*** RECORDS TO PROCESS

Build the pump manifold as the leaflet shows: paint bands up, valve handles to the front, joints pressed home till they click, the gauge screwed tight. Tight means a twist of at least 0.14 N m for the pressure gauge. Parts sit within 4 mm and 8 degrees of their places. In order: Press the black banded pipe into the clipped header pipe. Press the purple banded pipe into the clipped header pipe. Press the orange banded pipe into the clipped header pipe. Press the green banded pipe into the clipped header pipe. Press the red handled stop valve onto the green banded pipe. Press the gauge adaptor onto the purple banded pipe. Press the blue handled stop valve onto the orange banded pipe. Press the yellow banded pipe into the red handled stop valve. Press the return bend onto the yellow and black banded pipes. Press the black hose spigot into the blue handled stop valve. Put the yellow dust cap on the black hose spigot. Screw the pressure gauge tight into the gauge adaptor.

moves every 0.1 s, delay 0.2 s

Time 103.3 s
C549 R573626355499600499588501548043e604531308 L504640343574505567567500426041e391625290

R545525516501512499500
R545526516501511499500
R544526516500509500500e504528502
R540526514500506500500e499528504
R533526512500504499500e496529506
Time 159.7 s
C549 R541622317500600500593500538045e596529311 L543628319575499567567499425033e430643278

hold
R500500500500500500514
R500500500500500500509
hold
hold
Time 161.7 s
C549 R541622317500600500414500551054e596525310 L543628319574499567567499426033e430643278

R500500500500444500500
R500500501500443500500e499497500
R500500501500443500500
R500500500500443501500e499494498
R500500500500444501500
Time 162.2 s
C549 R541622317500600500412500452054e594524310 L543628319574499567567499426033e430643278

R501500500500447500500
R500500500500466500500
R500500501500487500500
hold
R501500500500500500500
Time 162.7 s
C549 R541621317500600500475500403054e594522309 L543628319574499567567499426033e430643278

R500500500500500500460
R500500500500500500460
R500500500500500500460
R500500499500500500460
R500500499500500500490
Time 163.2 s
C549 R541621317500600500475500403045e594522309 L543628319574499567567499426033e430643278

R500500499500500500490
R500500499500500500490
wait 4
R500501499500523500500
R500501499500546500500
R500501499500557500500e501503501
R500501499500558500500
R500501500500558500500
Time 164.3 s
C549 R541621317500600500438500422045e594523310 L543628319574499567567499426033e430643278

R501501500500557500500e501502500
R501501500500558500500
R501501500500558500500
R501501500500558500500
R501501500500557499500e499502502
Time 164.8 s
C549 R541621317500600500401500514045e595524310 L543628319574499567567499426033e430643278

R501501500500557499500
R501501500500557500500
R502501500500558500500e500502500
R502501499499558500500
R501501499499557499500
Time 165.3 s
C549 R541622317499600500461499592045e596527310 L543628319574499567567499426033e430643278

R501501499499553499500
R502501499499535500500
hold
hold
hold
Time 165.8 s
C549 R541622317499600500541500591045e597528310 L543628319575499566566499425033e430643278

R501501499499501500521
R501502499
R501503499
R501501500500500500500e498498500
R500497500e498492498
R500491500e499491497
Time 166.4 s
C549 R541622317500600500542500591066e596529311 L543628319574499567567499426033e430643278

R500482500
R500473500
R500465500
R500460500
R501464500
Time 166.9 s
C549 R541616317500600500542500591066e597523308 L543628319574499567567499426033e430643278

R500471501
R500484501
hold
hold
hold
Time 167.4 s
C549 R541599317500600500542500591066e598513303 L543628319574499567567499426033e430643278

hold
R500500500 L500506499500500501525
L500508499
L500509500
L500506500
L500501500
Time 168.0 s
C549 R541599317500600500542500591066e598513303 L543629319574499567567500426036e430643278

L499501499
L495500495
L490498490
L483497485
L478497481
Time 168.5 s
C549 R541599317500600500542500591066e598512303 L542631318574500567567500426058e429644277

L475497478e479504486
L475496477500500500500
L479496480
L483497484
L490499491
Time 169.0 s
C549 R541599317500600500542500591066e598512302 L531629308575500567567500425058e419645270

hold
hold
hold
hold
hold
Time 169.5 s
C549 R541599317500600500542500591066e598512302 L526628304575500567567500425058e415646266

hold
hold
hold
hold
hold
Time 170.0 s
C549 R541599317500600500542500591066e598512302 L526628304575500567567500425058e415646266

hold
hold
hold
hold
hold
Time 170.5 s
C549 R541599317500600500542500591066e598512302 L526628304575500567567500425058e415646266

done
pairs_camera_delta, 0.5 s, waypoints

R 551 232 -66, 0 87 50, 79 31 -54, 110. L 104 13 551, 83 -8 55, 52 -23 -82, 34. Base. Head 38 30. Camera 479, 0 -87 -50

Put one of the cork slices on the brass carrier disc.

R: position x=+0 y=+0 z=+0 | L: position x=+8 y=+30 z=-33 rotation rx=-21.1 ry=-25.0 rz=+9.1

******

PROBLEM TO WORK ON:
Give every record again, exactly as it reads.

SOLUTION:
Build the pump manifold as the leaflet shows: paint bands up, valve handles to the front, joints pressed home till they click, the gauge screwed tight. Tight means a twist of at least 0.14 N m for the pressure gauge. Parts sit within 4 mm and 8 degrees of their places. In order: Press the black banded pipe into the clipped header pipe. Press the purple banded pipe into the clipped header pipe. Press the orange banded pipe into the clipped header pipe. Press the green banded pipe into the clipped header pipe. Press the red handled stop valve onto the green banded pipe. Press the gauge adaptor onto the purple banded pipe. Press the blue handled stop valve onto the orange banded pipe. Press the yellow banded pipe into the red handled stop valve. Press the return bend onto the yellow and black banded pipes. Press the black hose spigot into the blue handled stop valve. Put the yellow dust cap on the black hose spigot. Screw the pressure gauge tight into the gauge adaptor.

moves every 0.1 s, delay 0.2 s

Time 103.3 s
C549 R573626355499600499588501548043e604531308 L504640343574505567567500426041e391625290

R545525516501512499500
R545526516501511499500
R544526516500509500500e504528502
R540526514500506500500e499528504
R533526512500504499500e496529506
Time 159.7 s
C549 R541622317500600500593500538045e596529311 L543628319575499567567499425033e430643278

hold
R500500500500500500514
R500500500500500500509
hold
hold
Time 161.7 s
C549 R541622317500600500414500551054e596525310 L543628319574499567567499426033e430643278

R500500500500444500500
R500500501500443500500e499497500
R500500501500443500500
R500500500500443501500e499494498
R500500500500444501500
Time 162.2 s
C549 R541622317500600500412500452054e594524310 L543628319574499567567499426033e430643278

R501500500500447500500
R500500500500466500500
R500500501500487500500
hold
R501500500500500500500
Time 162.7 s
C549 R541621317500600500475500403054e594522309 L543628319574499567567499426033e430643278

R500500500500500500460
R500500500500500500460
R500500500500500500460
R500500499500500500460
R500500499500500500490
Time 163.2 s
C549 R541621317500600500475500403045e594522309 L543628319574499567567499426033e430643278

R500500499500500500490
R500500499500500500490
wait 4
R500501499500523500500
R500501499500546500500
R500501499500557500500e501503501
R500501499500558500500
R500501500500558500500
Time 164.3 s
C549 R541621317500600500438500422045e594523310 L543628319574499567567499426033e430643278

R501501500500557500500e501502500
R501501500500558500500
R501501500500558500500
R501501500500558500500
R501501500500557499500e499502502
Time 164.8 s
C549 R541621317500600500401500514045e595524310 L543628319574499567567499426033e430643278

R501501500500557499500
R501501500500557500500
R502501500500558500500e500502500
R502501499499558500500
R501501499499557499500
Time 165.3 s
C549 R541622317499600500461499592045e596527310 L543628319574499567567499426033e430643278

R501501499499553499500
R502501499499535500500
hold
hold
hold
Time 165.8 s
C549 R541622317499600500541500591045e597528310 L543628319575499566566499425033e430643278

R501501499499501500521
R501502499
R501503499
R501501500500500500500e498498500
R500497500e498492498
R500491500e499491497
Time 166.4 s
C549 R541622317500600500542500591066e596529311 L543628319574499567567499426033e430643278

R500482500
R500473500
R500465500
R500460500
R501464500
Time 166.9 s
C549 R541616317500600500542500591066e597523308 L543628319574499567567499426033e430643278

R500471501
R500484501
hold
hold
hold
Time 167.4 s
C549 R541599317500600500542500591066e598513303 L543628319574499567567499426033e430643278

hold
R500500500 L500506499500500501525
L500508499
L500509500
L500506500
L500501500
Time 168.0 s
C549 R541599317500600500542500591066e598513303 L543629319574499567567500426036e430643278

L499501499
L495500495
L490498490
L483497485
L478497481
Time 168.5 s
C549 R541599317500600500542500591066e598512303 L542631318574500567567500426058e429644277

L475497478e479504486
L475496477500500500500
L479496480
L483497484
L490499491
Time 169.0 s
C549 R541599317500600500542500591066e598512302 L531629308575500567567500425058e419645270

hold
hold
hold
hold
hold
Time 169.5 s
C549 R541599317500600500542500591066e598512302 L526628304575500567567500425058e415646266

hold
hold
hold
hold
hold
Time 170.0 s
C549 R541599317500600500542500591066e598512302 L526628304575500567567500425058e415646266

hold
hold
hold
hold
hold
Time 170.5 s
C549 R541599317500600500542500591066e598512302 L526628304575500567567500425058e415646266

done
pairs_camera_delta, 0.5 s, waypoints

R 551 232 -66, 0 87 50, 79 31 -54, 110. L 104 13 551, 83 -8 55, 52 -23 -82, 34. Base. Head 38 30. Camera 479, 0 -87 -50

Put one of the cork slices on the brass carrier disc.

R: position x=+0 y=+0 z=+0 | L: position x=+8 y=+30 z=-33 rotation rx=-21.1 ry=-25.0 rz=+9.1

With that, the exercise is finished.